そういう落ちも有りっちゃあ有りだが、僕にとっても作者にとっても、そういう後々収拾がつかなくなりそうになる展開は、ある程度セーブしなくては、ストーリーが進まない。

もし僕がこの高校に落ちたとして、明記していなかったが滑り止めで幾分下の私立高校を受験していました、と言う事になっていたら物語はある意味、伸展したかもしれない。


しかし。


しかしである。


今作から読み始めた人はともかく、よくよく考えてみなくとも、あの僕が受けた高校で新キャラクターが登場していることに読者の皆さんは直ぐに気付いているだろう。

あれだけ登場人物を絞りたいと饒舌(じょうぜつ)に語っていた作者が、これっきりしか会えなくなるようなシチュエーションにするわけが無いのである。

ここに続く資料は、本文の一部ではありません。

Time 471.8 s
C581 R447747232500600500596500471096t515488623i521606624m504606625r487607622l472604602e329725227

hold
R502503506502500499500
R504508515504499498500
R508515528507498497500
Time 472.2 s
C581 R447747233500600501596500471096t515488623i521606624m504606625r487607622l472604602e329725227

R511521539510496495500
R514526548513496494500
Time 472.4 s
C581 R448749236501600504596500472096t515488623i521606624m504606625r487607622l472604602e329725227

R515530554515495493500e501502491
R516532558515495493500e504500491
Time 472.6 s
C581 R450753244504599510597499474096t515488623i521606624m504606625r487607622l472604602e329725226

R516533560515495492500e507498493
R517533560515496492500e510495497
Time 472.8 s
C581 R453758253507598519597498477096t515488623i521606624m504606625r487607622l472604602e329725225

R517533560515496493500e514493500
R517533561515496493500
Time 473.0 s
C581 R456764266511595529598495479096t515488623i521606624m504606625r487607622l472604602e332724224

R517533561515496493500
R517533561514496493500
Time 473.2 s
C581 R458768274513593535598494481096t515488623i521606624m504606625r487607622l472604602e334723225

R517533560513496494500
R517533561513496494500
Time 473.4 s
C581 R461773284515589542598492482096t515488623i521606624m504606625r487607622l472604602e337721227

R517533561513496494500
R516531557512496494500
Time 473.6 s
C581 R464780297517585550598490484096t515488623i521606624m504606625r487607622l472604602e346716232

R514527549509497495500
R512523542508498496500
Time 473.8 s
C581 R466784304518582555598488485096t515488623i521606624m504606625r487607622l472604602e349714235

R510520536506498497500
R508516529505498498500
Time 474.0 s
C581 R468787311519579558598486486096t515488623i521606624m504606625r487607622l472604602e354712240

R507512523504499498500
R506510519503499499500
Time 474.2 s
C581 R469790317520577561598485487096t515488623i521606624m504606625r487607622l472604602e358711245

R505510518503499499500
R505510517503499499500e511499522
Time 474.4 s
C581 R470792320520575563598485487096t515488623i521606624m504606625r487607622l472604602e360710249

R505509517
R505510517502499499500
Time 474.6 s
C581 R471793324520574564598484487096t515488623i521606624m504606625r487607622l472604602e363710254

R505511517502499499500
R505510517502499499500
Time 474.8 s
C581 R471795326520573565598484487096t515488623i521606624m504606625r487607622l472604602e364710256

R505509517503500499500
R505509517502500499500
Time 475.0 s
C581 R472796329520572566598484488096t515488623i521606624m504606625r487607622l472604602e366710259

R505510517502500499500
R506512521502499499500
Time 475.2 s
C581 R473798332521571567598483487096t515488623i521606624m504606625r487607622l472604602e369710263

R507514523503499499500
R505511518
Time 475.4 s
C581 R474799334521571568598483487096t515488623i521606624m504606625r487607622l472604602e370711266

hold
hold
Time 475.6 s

敢えて違う高校にすることで面白い関係になるかもしれないが、僕は一応町に住んでいるのでそう頻繁に出会うわけは無い。

既に一人、違う学校の女子中学生がいるし。

これ以上、運命的な遭遇を増やすのも気が引ける。

よって同じ学校にするのが無難なのだ。

したがって愉快な予想してくださった皆様には、期待を裏切ってしまい申し訳ないです、と謝るしかないのである。





時計の針は午後1時を指している。

僕は一昨日(おととい)と同じく、壬生(みぶ)高校の正門前にいた。

もっとも、今日は一人ではない。

なんと連れが居る。

態々(わざわざ)僕の入試の結果発表に一緒に来てくれたのは、妹・麻香とその友人・茅ヶ崎である。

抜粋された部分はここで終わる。